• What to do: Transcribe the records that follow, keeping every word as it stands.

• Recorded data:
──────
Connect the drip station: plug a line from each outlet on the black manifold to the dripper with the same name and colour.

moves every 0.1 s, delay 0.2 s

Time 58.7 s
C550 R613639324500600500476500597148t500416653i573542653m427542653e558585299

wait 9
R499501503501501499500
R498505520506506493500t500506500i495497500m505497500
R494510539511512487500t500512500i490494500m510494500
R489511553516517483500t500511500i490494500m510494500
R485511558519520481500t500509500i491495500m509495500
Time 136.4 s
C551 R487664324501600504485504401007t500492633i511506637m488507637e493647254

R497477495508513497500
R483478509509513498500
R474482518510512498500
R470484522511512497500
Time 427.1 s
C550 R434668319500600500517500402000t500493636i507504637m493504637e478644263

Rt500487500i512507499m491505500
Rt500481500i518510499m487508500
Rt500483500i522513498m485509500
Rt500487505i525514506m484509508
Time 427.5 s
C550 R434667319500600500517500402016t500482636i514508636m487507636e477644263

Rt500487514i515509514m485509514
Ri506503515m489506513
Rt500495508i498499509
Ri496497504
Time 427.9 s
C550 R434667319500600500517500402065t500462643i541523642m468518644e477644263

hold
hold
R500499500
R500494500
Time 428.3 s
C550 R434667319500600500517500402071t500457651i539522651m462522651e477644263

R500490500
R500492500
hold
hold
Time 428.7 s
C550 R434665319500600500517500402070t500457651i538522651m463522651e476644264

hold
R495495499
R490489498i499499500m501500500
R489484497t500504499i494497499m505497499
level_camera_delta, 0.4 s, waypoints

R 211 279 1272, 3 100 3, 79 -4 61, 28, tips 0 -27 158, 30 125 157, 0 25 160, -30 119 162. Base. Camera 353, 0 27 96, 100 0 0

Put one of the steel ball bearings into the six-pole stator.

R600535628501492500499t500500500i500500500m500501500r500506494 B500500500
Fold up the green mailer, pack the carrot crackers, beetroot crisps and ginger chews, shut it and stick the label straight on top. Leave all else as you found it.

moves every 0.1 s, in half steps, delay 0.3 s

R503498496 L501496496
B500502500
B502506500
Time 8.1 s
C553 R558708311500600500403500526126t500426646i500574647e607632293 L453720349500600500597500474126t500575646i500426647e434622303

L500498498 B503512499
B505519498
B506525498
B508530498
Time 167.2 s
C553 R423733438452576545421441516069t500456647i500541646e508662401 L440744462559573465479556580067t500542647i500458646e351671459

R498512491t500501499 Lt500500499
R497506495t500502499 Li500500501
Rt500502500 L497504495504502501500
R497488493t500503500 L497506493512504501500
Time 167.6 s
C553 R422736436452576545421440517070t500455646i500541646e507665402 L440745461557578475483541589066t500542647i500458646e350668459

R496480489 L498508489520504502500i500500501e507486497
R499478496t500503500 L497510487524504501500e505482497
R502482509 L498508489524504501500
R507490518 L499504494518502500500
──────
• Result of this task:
Connect the drip station: plug a line from each outlet on the black manifold to the dripper with the same name and colour.

moves every 0.1 s, delay 0.2 s

Time 58.7 s
C550 R613639324500600500476500597148t500416653i573542653m427542653e558585299

wait 9
R499501503501501499500
R498505520506506493500t500506500i495497500m505497500
R494510539511512487500t500512500i490494500m510494500
R489511553516517483500t500511500i490494500m510494500
R485511558519520481500t500509500i491495500m509495500
Time 136.4 s
C551 R487664324501600504485504401007t500492633i511506637m488507637e493647254

R497477495508513497500
R483478509509513498500
R474482518510512498500
R470484522511512497500
Time 427.1 s
C550 R434668319500600500517500402000t500493636i507504637m493504637e478644263

Rt500487500i512507499m491505500
Rt500481500i518510499m487508500
Rt500483500i522513498m485509500
Rt500487505i525514506m484509508
Time 427.5 s
C550 R434667319500600500517500402016t500482636i514508636m487507636e477644263

Rt500487514i515509514m485509514
Ri506503515m489506513
Rt500495508i498499509
Ri496497504
Time 427.9 s
C550 R434667319500600500517500402065t500462643i541523642m468518644e477644263

hold
hold
R500499500
R500494500
Time 428.3 s
C550 R434667319500600500517500402071t500457651i539522651m462522651e477644263

R500490500
R500492500
hold
hold
Time 428.7 s
C550 R434665319500600500517500402070t500457651i538522651m463522651e476644264

hold
R495495499
R490489498i499499500m501500500
R489484497t500504499i494497499m505497499
level_camera_delta, 0.4 s, waypoints

R 211 279 1272, 3 100 3, 79 -4 61, 28, tips 0 -27 158, 30 125 157, 0 25 160, -30 119 162. Base. Camera 353, 0 27 96, 100 0 0

Put one of the steel ball bearings into the six-pole stator.

R600535628501492500499t500500500i500500500m500501500r500506494 B500500500
Fold up the green mailer, pack the carrot crackers, beetroot crisps and ginger chews, shut it and stick the label straight on top. Leave all else as you found it.

moves every 0.1 s, in half steps, delay 0.3 s

R503498496 L501496496
B500502500
B502506500
Time 8.1 s
C553 R558708311500600500403500526126t500426646i500574647e607632293 L453720349500600500597500474126t500575646i500426647e434622303

L500498498 B503512499
B505519498
B506525498
B508530498
Time 167.2 s
C553 R423733438452576545421441516069t500456647i500541646e508662401 L440744462559573465479556580067t500542647i500458646e351671459

R498512491t500501499 Lt500500499
R497506495t500502499 Li500500501
Rt500502500 L497504495504502501500
R497488493t500503500 L497506493512504501500
Time 167.6 s
C553 R422736436452576545421440517070t500455646i500541646e507665402 L440745461557578475483541589066t500542647i500458646e350668459

R496480489 L498508489520504502500i500500501e507486497
R499478496t500503500 L497510487524504501500e505482497
R502482509 L498508489524504501500
R507490518 L499504494518502500500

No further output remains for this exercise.